I verified Rich's numbers using my poor-man's version of SPSS (Microsoft Excel -- I didn't check to see if it could be done with R). The correlation coefficients for each rater are as follows. The nine consistent listeners are highlighted in blue. Note: all 28 responses are valid data. This subanalysis attempts to isolate the most common preference.
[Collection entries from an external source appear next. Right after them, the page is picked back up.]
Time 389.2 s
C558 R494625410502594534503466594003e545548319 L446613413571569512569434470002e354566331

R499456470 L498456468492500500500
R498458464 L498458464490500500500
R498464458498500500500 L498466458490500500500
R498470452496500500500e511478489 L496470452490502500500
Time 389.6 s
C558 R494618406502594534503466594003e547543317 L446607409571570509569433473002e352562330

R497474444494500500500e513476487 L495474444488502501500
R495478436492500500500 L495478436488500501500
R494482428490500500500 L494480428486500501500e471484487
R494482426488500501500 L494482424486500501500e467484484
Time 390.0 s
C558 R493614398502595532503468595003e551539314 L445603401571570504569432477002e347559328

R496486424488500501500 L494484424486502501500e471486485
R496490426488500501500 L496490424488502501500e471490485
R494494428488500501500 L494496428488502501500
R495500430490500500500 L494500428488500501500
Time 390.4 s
Having a minority and divergent preference does not make the data invalid!
| Corrected Item-Total Correlations | ||||
| Listener | r | Listener | r | |
| 1 | 0.86 | 17 | -0.72 | |
| 2 | 0.95 | 18 | 0.82 | |
| 3 | 0.31 | 19 | 0.96 | |
| 6 | 0.81 | 20 | -0.49 | |
| 7 | -0.56 | 21 | 0.46 | |
| 8 | 0.64 | 22 | -0.48 | |
| 9 | 0.58 | 23 | 0.86 | |
| 10 | 0.86 | 24 | -0.23 | |
| 11 | 0.56 | 25 | 0.37 | |
| 13 | 0.38 | 26 | 0.35 | |
| 14 | 0.84 | 27 | 0.92 | |
| 16 | 0.35 | 28 | -0.81 | |
When these nine listener responses are analyzed, the results are:
Resampling analysis (nine "consistent" listeners, wayitis.wav):
9 listeners
Each listener's resampled values are chosen from his own pool of ratings
(blocked analysis).
Blocked model used to calculate unadjusted p-values.
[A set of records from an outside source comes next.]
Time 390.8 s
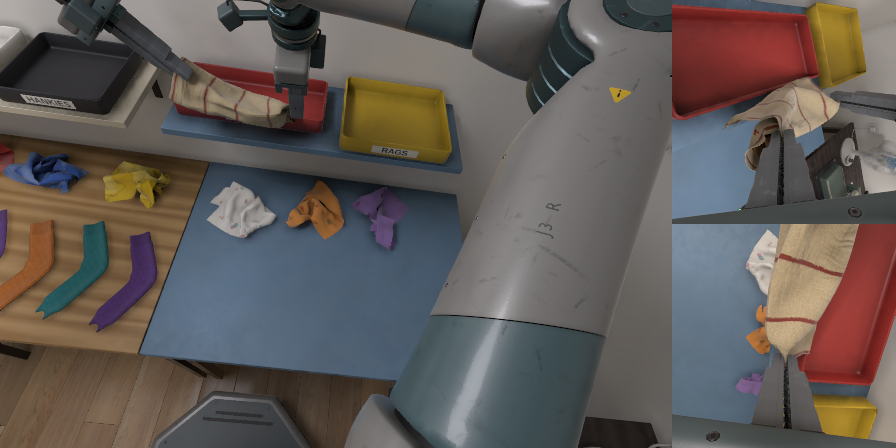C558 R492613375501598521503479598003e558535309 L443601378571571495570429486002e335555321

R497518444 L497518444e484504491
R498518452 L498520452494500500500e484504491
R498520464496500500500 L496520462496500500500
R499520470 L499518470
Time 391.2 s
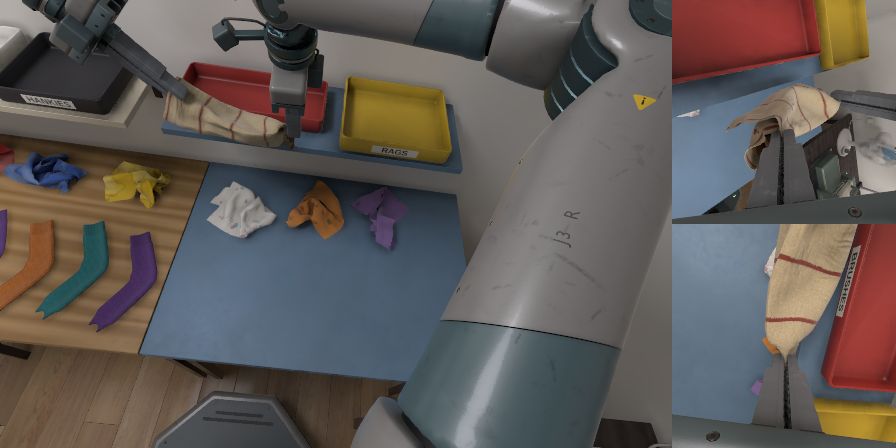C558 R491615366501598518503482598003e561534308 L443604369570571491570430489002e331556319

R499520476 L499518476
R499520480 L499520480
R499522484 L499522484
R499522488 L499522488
100,000 bootstrap trials are performed to adjust p-values using free step-down.
Means:
4.63 4.09 3.61 3.36 2.11 2.04
Unadjusted p-values
ogg lame aac wma8 xing
mpc 0.022* 0.000* 0.000* 0.000* 0.000*
ogg - 0.043* 0.003* 0.000* 0.000*
lame - - 0.270 0.000* 0.000*
aac - - - 0.000* 0.000*
wma8 - - - - 0.772
Adjusted p-values
ogg lame aac wma8 xing
mpc 0.078 0.000* 0.000* 0.000* 0.000*
ogg - 0.116 0.011* 0.000* 0.000*
lame - - 0.467 0.000* 0.000*
aac - - - 0.000* 0.000*
wma8 - - - - 0.772
Comparisons in italicized red below are true as a group with 95% confidence.
mpc is better than xing
ogg is better than xing
lame is better than xing
aac is better than xing
mpc is better than wma8
ogg is better than wma8
lame is better than wma8
aac is better than wma8
mpc is better than aac
ogg is better than aac
mpc is better than lame
ogg is better than lame
mpc is better than ogg
NOTE: If a tenth listener is added (the one with
a high negative correlation of -0.81) to this subanalysis, the
results essentially look like the overall results for the total
28 listeners. That is, one sensitive listener with highly
divergent preferences has a large effect.